This content is stored as a string in the $csv_string variable

Guess the CSV file delimiter

Most CSV import programs ask the user to choose which delimiter is on their file. Indeed, the data in a CSV file can be delimited by several strings. The most common are the semicolon (;) the comma (,) or the tab. It also happens in rare cases that the data is delimited by a pipe (|).

Depending on the size of the CSV file, it is likely that the delimiter used is the character of these four that is most present in the file. We will use this assumption to try to guess the separator used in the CSV file, and thus make the function compatible with as many files as possible.

For that, we will first create a table with the possible delimiters. Depending on your project you can add or remove some delimiters from the table:

// List of delimiters that we will check for
$delimiters = array(';' => 0,',' => 0,"\t" => 0,"|" => 0);

Note: If you already know which delimiter is used in your files, this step is useless.

Then, using the substr_count function, we will count the number of occurences of each of these delimiters, within the file content.

foreach ($delimiters as $delimiter => &$count) {
    $count = substr_count($csv_string,$delimiter);
}

Using &$count here allows you to add the result directly to the $delimiters array. You can also use  $delimiters[$delimiter]. More information here

This loop then returns an array containing the number of occurrences of each of the supposed delimiters within the file content.

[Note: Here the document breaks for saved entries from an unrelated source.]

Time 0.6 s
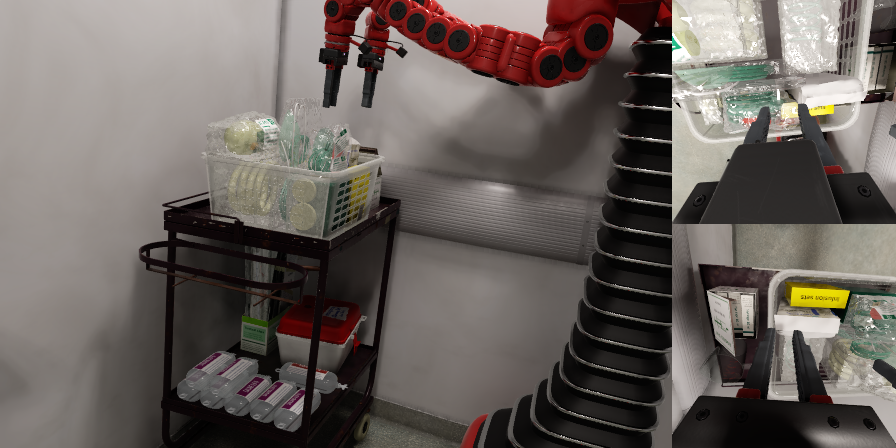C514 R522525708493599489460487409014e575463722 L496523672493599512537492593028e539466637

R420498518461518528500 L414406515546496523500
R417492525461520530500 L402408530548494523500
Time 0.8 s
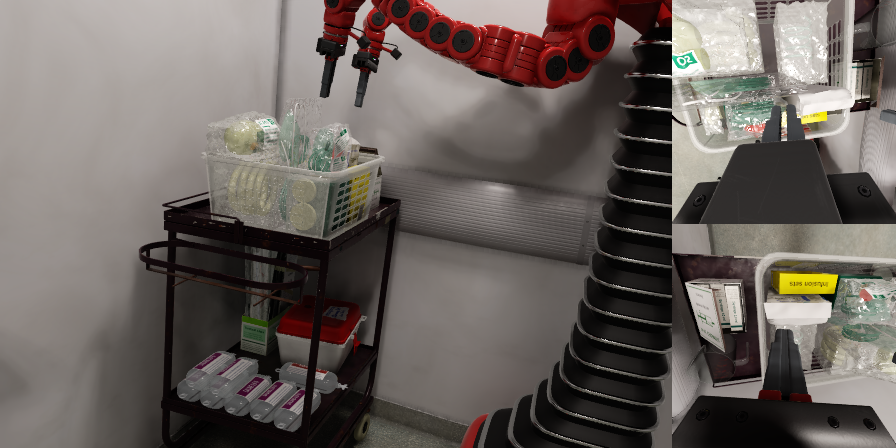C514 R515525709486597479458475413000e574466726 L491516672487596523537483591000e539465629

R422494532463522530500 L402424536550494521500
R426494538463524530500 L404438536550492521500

The last step is to retrieve in the array the key for which the value  $count is the largest. Here we will use the array_search function  and the max function

array_search(max($delimiters), $delimiters);

Exporting the data from the CSV file

The second step of our function is to recover all the data from the file in order to add them to our PHP array.

For that, we will retrieve in a PHP array all the lines of the CSV file. In a CSV file, the line separator is always a new line  “\n”.  For this,  we will use the function explode.

$lines = explode("\n", $csv_string);

Our CSV file contains headers, these headers are fetched in the first line. The array_shift function retrieves the first row of an array.

Then we use the str_getcsv function. The latter is used to split a CSV line into a PHP array.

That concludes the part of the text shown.